I've been teaching college students for 25 years, and some of my favorites have been much like Nomi, smart and troubled, filled with questions they have every right to ask and angers they have every right to feel. Knowing it was impossible, I found myself wanting to tell Nomi something like this: Come hang out here for a while. You can do whatever you want with your hair, and I'll try to pretend it doesn't seem weird to me. I don't know the answers to any of your questions—most of them are still my questions too. I hope you'll grow out of the Sweet Caps some day, but never mind for now. I won't read the first page of your story and throw it back with a demand that you rewrite it to suit me. I won't talk about hell or deny that I love this world too, weird and horrible as it often is.

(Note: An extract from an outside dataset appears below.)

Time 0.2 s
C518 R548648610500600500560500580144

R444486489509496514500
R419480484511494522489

Near the end Nomi says "Love is the greatest of these" (244). She believes it. Mennonite Christians have failed her, but her underlying ethos is still Christian, though it remains folded up within her, waiting to flower. But she has no experience of love not being overwhelmed by convention, fear, and patriarchy. I kept waiting for some instance of a really tough, smart, sacrificial love in this book, for someone to try at least to act as Jesus might have. But it doesn't happen, unless we accept that Nomi's father has really sold off all the furniture and then walked off somewhere with nothing but her best interests in mind, that his note explaining how to sell the house was really sufficient. That's a brave interpretation, but it's hard for me to buy. If he really loved her, I think, he would have said, Listen, Nomi, I've had enough of these people. Pack your stuff, we're moving to Winnipeg.

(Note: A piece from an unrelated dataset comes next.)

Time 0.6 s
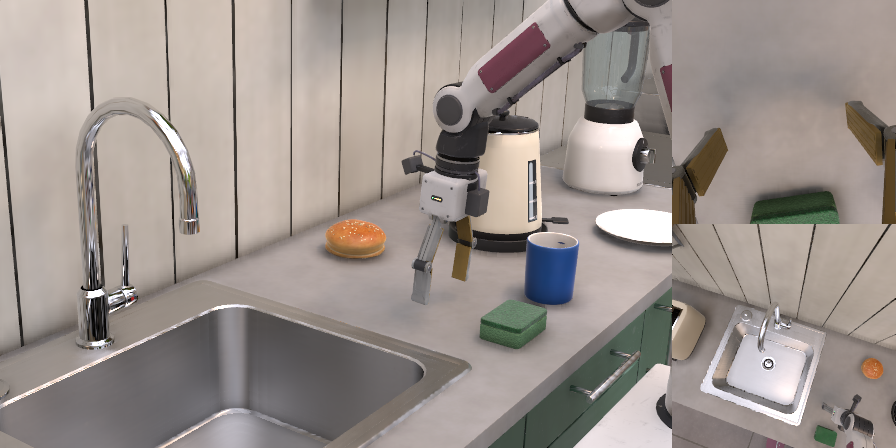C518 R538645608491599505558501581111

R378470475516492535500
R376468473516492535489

In the last pages Nomi muses about the importance of story—something any good Mennonite should appreciate. The book's frame is in fact her attempt to write a story (with a "triggering point, a climax, and a conclusion" as Mr. Quiring has instructed her[223]). But though she knows some things by the end —about her mother's affair with Mr. Quiring, for example—she still doesn't know much. Where did her sister, her mother, and then her father go? Nomi constructs optimistic stories: that her father left so that she also could leave, that her mother is a courier in Tel Aviv. She knows these may well be fictions at the same time as she sees believing them as her only "chance at redemption": "I've learned, from living in this town, that stories are what matter, and that if we can believe them, I mean really believe them, we have a chance at redemption. . . . Is it wrong to believe in a beautiful lie if it helps you get through life?" (245)

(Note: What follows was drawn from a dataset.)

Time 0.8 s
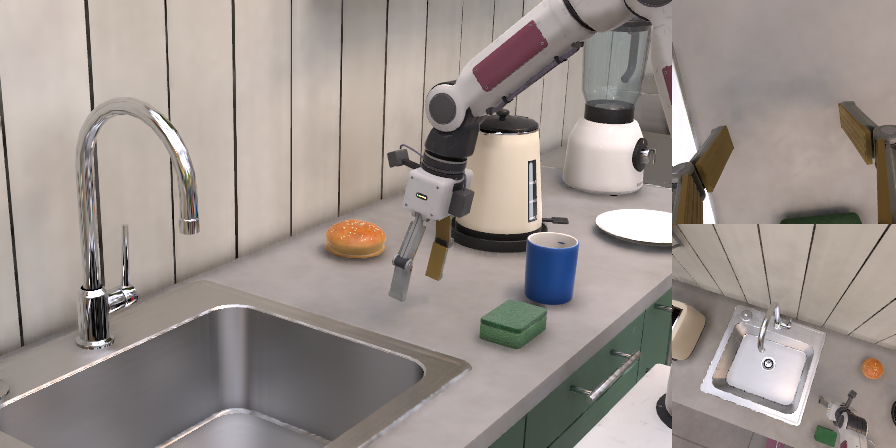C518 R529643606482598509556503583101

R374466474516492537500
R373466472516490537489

This question might be answered many ways, but one would be that the town and the church's problem in this novel is precisely this. They are built on lies they have chosen to think beautiful, and they have built such a twisted and perverse version of a Christian community that Nomi—one of their own children—is treated more tenderly by the dope dealer who trades her drugs for sex than by the minister who excommunicates her. At least he touches her gently, and says something nice to her afterwards. In his predatory way the Golden Comb, as Nomi calls him, is more honest and not much less abusive than those who have taught her a whole series of lies about her tradition, what it ought to mean, and what resources for living it can provide.

The book ends bravely and certainly unsentimentally. Who can not admire Nomi's perseverance in the face of abandonment by absolutely everyone she loves? Who by this point hasn't succumbed, as I obviously have, to thinking of Nomi as a real young woman, not a literary character, and isn't (in one way or another) trying to figure out some way to save her? Probably it is best, despite my grabbling after explanations here, first of all to attend carefully to such stories, to recognize the truth of the fiction without trying to explain it away or solve things on paper that need attention in the world of living beings. Those of us lucky enough to have been born into less pernicious environments, or to have escaped ones like Nomi's, should count our blessings and remind ourselves how little we did to deserve it. And all of us should attend to the Nomis among us, who deserve more than to be left alone in empty houses, clutching desperately at beautiful lies.